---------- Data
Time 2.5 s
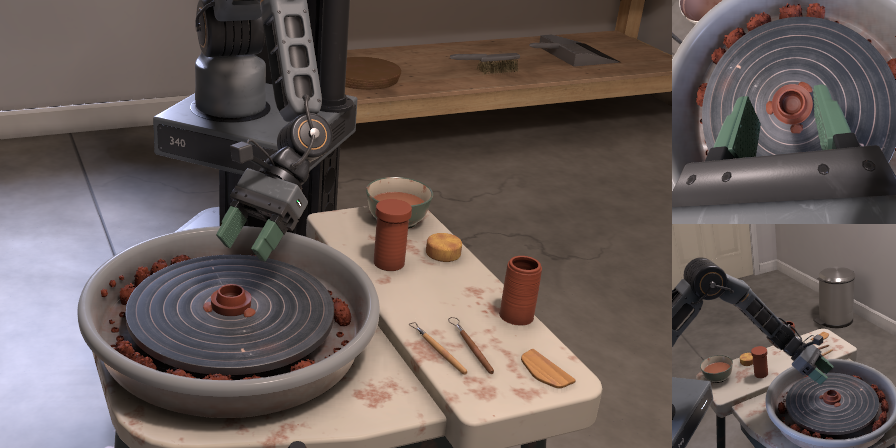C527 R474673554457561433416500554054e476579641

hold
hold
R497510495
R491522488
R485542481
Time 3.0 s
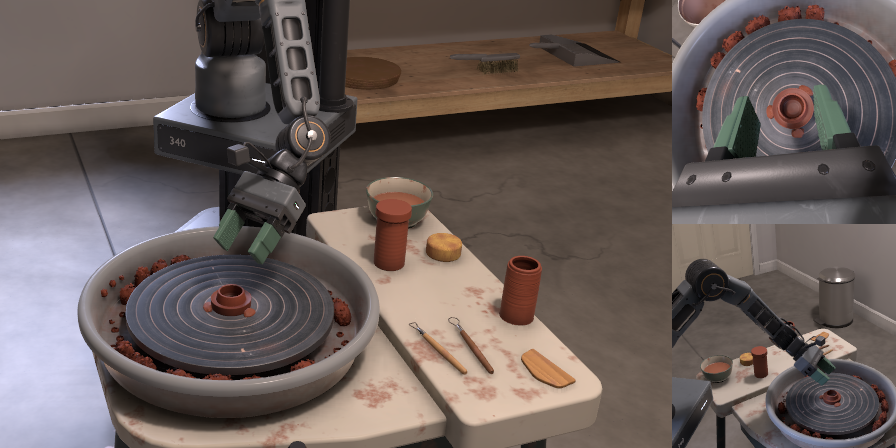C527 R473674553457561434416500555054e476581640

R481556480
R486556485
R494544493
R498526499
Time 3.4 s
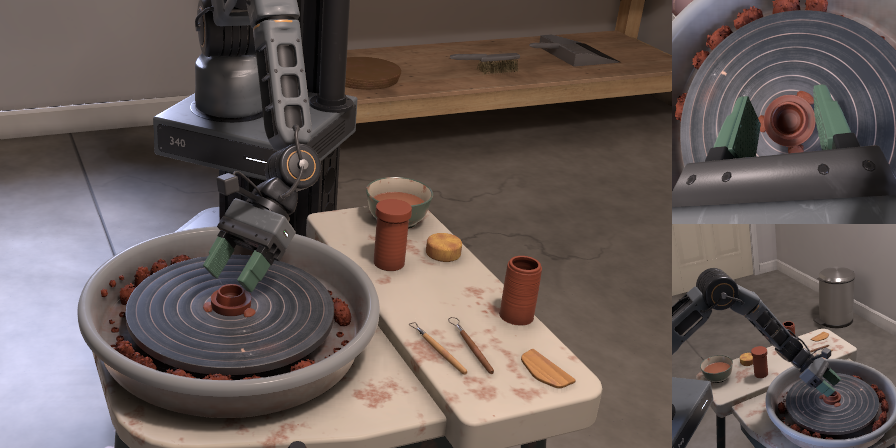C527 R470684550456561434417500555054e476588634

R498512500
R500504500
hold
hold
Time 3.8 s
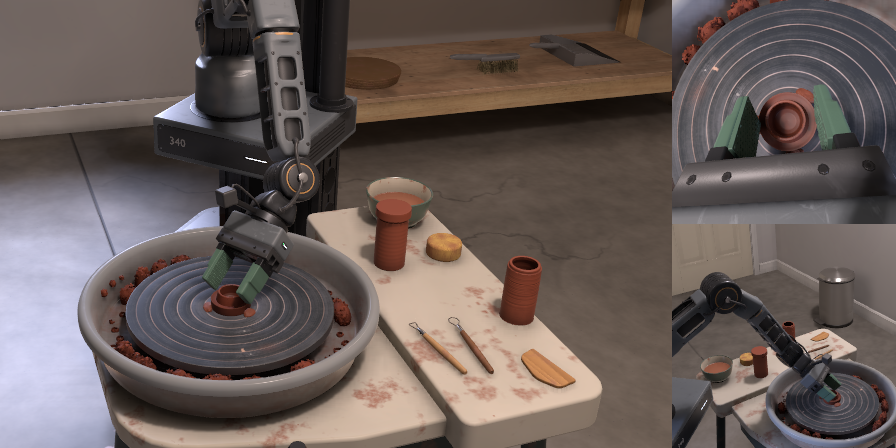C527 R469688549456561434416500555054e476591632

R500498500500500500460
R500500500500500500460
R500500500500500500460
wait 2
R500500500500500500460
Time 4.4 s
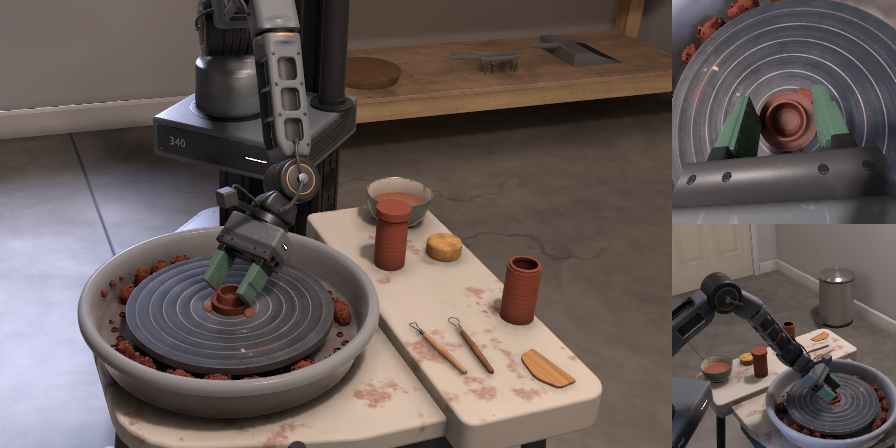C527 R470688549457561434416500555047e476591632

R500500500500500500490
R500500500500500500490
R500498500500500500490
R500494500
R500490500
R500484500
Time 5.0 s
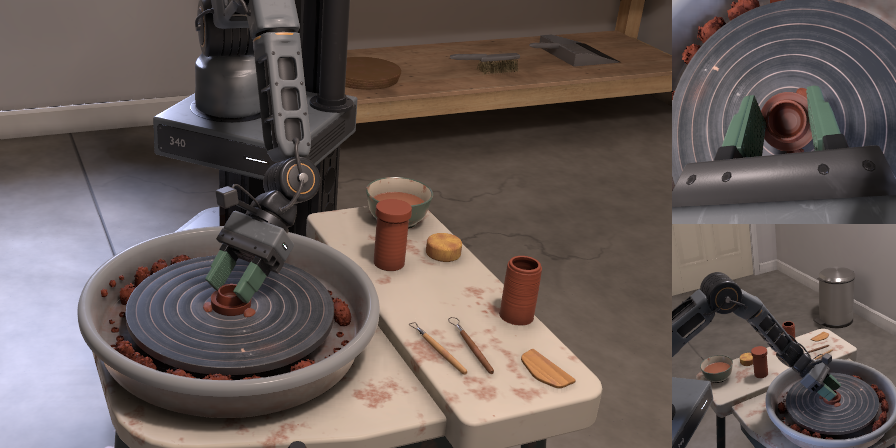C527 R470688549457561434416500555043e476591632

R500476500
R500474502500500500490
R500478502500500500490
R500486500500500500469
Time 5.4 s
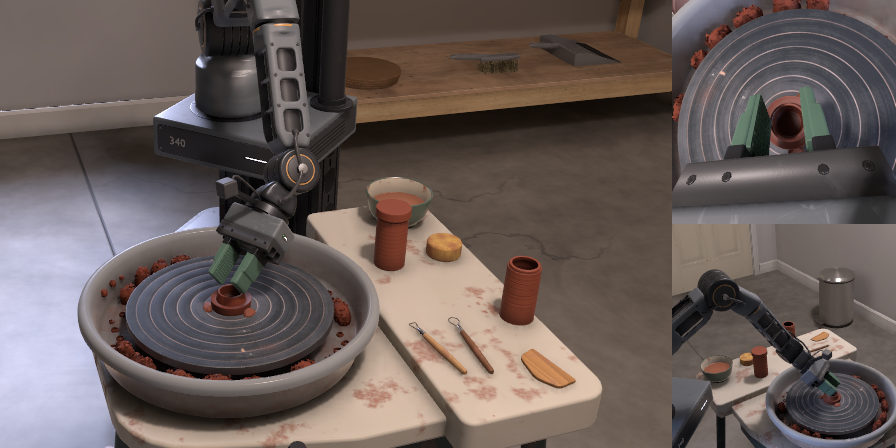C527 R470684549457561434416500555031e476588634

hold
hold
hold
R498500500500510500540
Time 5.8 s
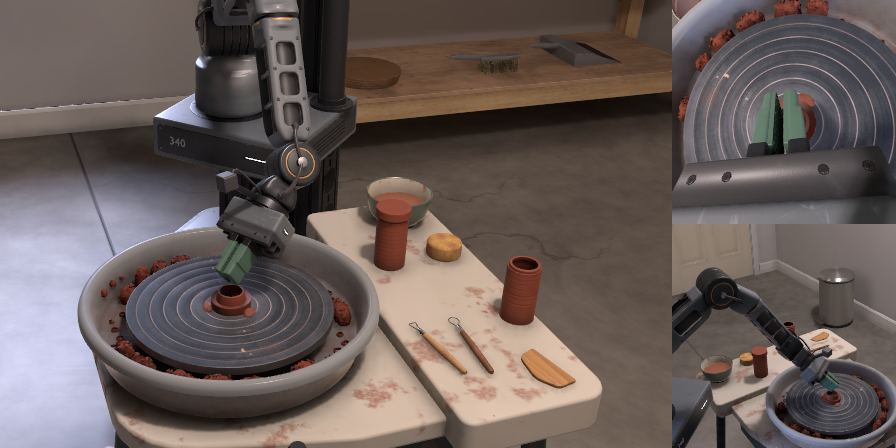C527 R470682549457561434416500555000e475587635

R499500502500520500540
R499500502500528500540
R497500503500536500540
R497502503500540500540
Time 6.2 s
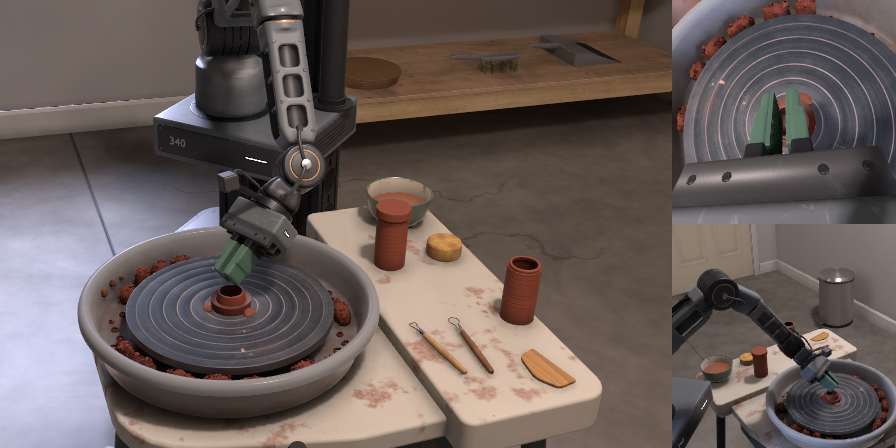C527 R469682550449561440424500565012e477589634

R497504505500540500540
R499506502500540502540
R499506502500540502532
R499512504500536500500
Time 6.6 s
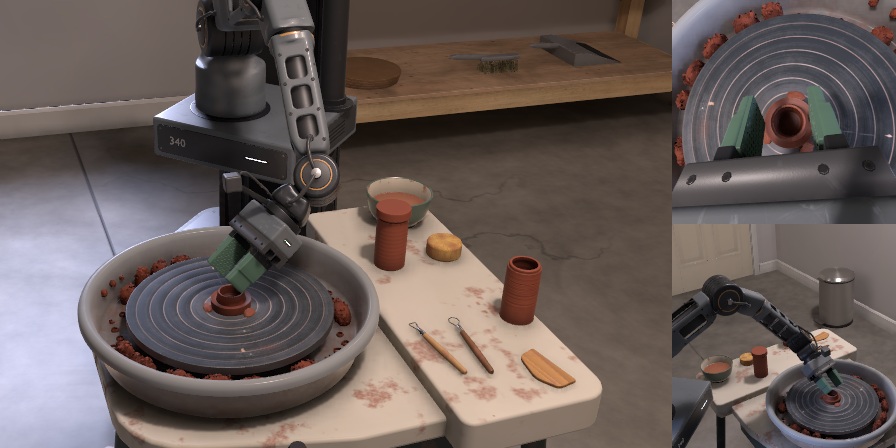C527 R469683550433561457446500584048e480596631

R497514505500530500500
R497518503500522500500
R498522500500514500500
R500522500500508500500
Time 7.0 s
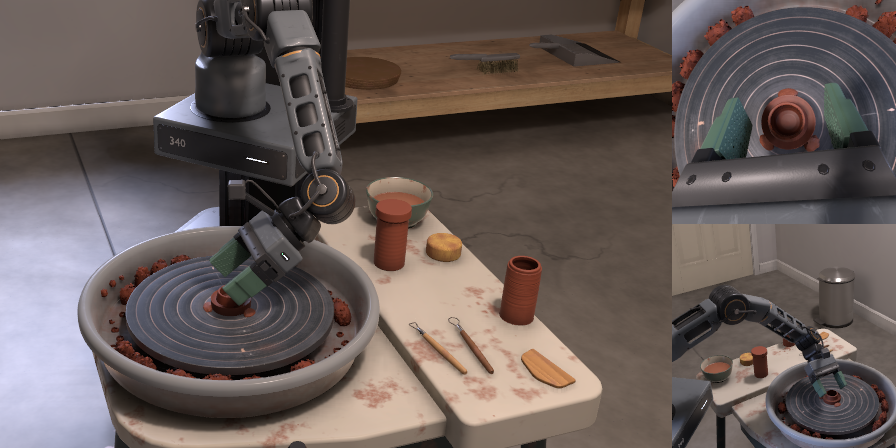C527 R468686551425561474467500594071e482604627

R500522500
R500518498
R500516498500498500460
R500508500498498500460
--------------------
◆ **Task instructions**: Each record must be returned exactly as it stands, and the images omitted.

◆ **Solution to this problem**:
Time 2.5 s
C527 R474673554457561433416500554054e476579641

hold
hold
R497510495
R491522488
R485542481
Time 3.0 s
C527 R473674553457561434416500555054e476581640

R481556480
R486556485
R494544493
R498526499
Time 3.4 s
C527 R470684550456561434417500555054e476588634

R498512500
R500504500
hold
hold
Time 3.8 s
C527 R469688549456561434416500555054e476591632

R500498500500500500460
R500500500500500500460
R500500500500500500460
wait 2
R500500500500500500460
Time 4.4 s
C527 R470688549457561434416500555047e476591632

R500500500500500500490
R500500500500500500490
R500498500500500500490
R500494500
R500490500
R500484500
Time 5.0 s
C527 R470688549457561434416500555043e476591632

R500476500
R500474502500500500490
R500478502500500500490
R500486500500500500469
Time 5.4 s
C527 R470684549457561434416500555031e476588634

hold
hold
hold
R498500500500510500540
Time 5.8 s
C527 R470682549457561434416500555000e475587635

R499500502500520500540
R499500502500528500540
R497500503500536500540
R497502503500540500540
Time 6.2 s
C527 R469682550449561440424500565012e477589634

R497504505500540500540
R499506502500540502540
R499506502500540502532
R499512504500536500500
Time 6.6 s
C527 R469683550433561457446500584048e480596631

R497514505500530500500
R497518503500522500500
R498522500500514500500
R500522500500508500500
Time 7.0 s
C527 R468686551425561474467500594071e482604627

R500522500
R500518498
R500516498500498500460
R500508500498498500460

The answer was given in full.